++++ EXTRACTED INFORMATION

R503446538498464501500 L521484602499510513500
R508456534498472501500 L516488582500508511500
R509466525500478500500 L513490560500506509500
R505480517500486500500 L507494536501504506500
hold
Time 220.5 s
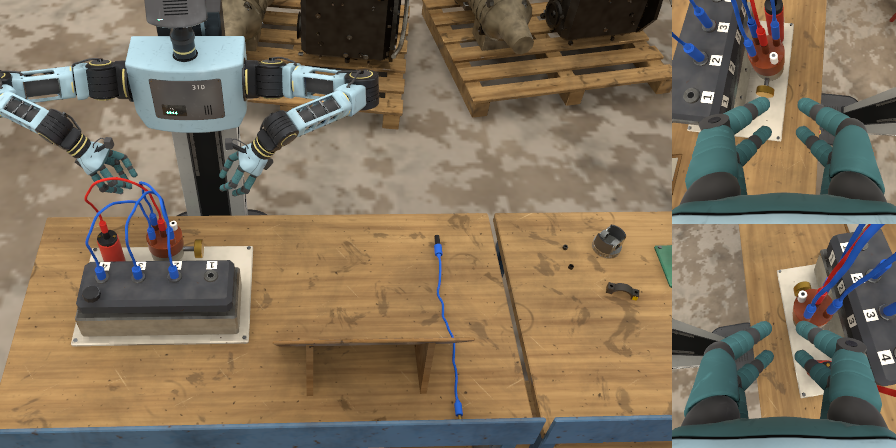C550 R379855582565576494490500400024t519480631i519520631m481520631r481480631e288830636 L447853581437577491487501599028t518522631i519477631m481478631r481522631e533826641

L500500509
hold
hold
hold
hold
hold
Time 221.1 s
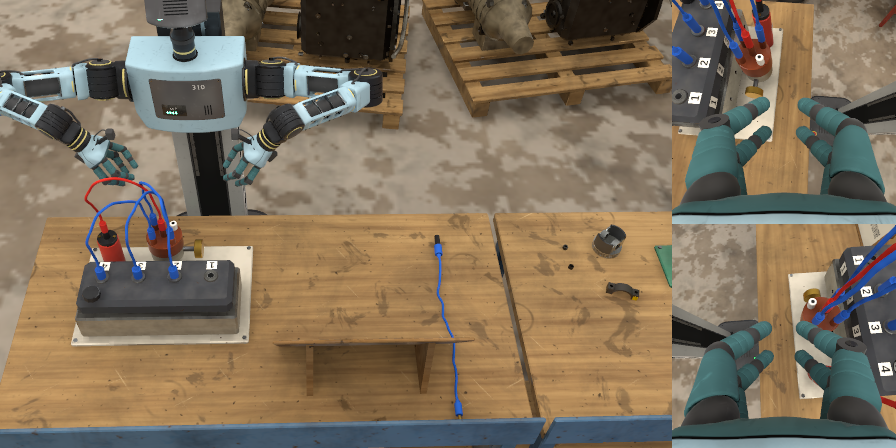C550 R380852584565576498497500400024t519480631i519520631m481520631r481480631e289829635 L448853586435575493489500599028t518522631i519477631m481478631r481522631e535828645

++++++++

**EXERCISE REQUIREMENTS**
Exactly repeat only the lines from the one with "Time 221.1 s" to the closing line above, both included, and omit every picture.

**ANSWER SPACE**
Time 221.1 s
C550 R380852584565576498497500400024t519480631i519520631m481520631r481480631e289829635 L448853586435575493489500599028t518522631i519477631m481478631r481522631e535828645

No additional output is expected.